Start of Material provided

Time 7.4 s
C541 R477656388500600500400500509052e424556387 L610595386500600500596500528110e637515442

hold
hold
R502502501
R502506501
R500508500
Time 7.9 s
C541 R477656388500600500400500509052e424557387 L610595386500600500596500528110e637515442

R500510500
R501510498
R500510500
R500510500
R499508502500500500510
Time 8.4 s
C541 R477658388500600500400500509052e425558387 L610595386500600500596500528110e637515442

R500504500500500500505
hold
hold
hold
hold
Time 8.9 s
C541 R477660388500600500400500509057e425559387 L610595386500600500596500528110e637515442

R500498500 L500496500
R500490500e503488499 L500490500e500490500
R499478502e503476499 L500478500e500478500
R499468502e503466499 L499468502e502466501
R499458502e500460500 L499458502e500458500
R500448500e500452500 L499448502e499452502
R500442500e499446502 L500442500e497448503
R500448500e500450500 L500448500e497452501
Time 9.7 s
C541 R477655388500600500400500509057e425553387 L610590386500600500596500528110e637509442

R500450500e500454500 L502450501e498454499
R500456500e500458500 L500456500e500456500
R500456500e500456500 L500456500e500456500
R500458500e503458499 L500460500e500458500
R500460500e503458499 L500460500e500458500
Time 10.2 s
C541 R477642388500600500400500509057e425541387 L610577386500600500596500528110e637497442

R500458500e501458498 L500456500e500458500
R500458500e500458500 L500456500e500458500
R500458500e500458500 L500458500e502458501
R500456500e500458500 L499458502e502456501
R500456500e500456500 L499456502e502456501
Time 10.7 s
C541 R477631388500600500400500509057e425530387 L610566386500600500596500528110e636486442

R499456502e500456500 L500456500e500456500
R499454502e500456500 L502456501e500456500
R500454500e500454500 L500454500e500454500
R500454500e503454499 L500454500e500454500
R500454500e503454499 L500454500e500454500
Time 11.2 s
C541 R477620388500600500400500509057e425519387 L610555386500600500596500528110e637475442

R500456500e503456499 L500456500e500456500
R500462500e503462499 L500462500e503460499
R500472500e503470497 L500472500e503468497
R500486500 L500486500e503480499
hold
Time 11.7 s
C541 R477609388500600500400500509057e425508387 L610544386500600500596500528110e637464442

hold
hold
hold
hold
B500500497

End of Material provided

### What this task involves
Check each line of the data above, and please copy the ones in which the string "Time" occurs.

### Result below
Time 7.4 s
Time 7.9 s
Time 8.4 s
Time 8.9 s
Time 9.7 s
Time 10.2 s
Time 10.7 s
Time 11.2 s
Time 11.7 s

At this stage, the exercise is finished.